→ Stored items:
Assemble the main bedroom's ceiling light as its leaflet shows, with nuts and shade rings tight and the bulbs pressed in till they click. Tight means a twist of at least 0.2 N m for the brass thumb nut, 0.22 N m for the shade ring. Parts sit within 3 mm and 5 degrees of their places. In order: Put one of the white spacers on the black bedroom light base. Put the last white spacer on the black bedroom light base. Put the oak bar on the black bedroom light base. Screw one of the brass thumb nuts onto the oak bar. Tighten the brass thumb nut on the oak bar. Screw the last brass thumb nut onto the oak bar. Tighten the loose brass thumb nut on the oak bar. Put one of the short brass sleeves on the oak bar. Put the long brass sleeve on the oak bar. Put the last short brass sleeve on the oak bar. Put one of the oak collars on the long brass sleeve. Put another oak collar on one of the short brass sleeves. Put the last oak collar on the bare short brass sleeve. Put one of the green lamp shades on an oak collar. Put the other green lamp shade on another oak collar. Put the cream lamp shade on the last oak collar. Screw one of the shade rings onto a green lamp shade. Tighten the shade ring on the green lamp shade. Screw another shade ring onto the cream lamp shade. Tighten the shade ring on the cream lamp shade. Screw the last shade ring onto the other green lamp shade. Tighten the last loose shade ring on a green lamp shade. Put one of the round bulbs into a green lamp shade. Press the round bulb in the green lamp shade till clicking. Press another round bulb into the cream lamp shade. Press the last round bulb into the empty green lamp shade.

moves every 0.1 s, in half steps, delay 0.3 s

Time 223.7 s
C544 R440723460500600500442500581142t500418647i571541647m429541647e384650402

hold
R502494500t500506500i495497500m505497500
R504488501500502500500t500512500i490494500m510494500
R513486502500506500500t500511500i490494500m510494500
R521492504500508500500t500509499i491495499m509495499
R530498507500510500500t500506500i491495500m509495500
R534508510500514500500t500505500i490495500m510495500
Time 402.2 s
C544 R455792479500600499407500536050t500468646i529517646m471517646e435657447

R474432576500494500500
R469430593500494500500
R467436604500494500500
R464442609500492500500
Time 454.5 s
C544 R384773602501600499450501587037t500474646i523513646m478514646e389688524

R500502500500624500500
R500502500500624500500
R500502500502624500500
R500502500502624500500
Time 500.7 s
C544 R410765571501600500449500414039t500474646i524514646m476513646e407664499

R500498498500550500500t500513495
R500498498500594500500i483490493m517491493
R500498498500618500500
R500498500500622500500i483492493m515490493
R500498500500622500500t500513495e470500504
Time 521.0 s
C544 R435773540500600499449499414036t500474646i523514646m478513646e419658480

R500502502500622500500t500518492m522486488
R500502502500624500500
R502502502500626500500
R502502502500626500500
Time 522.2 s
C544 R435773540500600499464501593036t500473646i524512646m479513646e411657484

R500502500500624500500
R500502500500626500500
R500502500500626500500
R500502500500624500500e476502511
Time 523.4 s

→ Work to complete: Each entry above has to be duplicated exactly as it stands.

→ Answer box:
Assemble the main bedroom's ceiling light as its leaflet shows, with nuts and shade rings tight and the bulbs pressed in till they click. Tight means a twist of at least 0.2 N m for the brass thumb nut, 0.22 N m for the shade ring. Parts sit within 3 mm and 5 degrees of their places. In order: Put one of the white spacers on the black bedroom light base. Put the last white spacer on the black bedroom light base. Put the oak bar on the black bedroom light base. Screw one of the brass thumb nuts onto the oak bar. Tighten the brass thumb nut on the oak bar. Screw the last brass thumb nut onto the oak bar. Tighten the loose brass thumb nut on the oak bar. Put one of the short brass sleeves on the oak bar. Put the long brass sleeve on the oak bar. Put the last short brass sleeve on the oak bar. Put one of the oak collars on the long brass sleeve. Put another oak collar on one of the short brass sleeves. Put the last oak collar on the bare short brass sleeve. Put one of the green lamp shades on an oak collar. Put the other green lamp shade on another oak collar. Put the cream lamp shade on the last oak collar. Screw one of the shade rings onto a green lamp shade. Tighten the shade ring on the green lamp shade. Screw another shade ring onto the cream lamp shade. Tighten the shade ring on the cream lamp shade. Screw the last shade ring onto the other green lamp shade. Tighten the last loose shade ring on a green lamp shade. Put one of the round bulbs into a green lamp shade. Press the round bulb in the green lamp shade till clicking. Press another round bulb into the cream lamp shade. Press the last round bulb into the empty green lamp shade.

moves every 0.1 s, in half steps, delay 0.3 s

Time 223.7 s
C544 R440723460500600500442500581142t500418647i571541647m429541647e384650402

hold
R502494500t500506500i495497500m505497500
R504488501500502500500t500512500i490494500m510494500
R513486502500506500500t500511500i490494500m510494500
R521492504500508500500t500509499i491495499m509495499
R530498507500510500500t500506500i491495500m509495500
R534508510500514500500t500505500i490495500m510495500
Time 402.2 s
C544 R455792479500600499407500536050t500468646i529517646m471517646e435657447

R474432576500494500500
R469430593500494500500
R467436604500494500500
R464442609500492500500
Time 454.5 s
C544 R384773602501600499450501587037t500474646i523513646m478514646e389688524

R500502500500624500500
R500502500500624500500
R500502500502624500500
R500502500502624500500
Time 500.7 s
C544 R410765571501600500449500414039t500474646i524514646m476513646e407664499

R500498498500550500500t500513495
R500498498500594500500i483490493m517491493
R500498498500618500500
R500498500500622500500i483492493m515490493
R500498500500622500500t500513495e470500504
Time 521.0 s
C544 R435773540500600499449499414036t500474646i523514646m478513646e419658480

R500502502500622500500t500518492m522486488
R500502502500624500500
R502502502500626500500
R502502502500626500500
Time 522.2 s
C544 R435773540500600499464501593036t500473646i524512646m479513646e411657484

R500502500500624500500
R500502500500626500500
R500502500500626500500
R500502500500624500500e476502511
Time 523.4 s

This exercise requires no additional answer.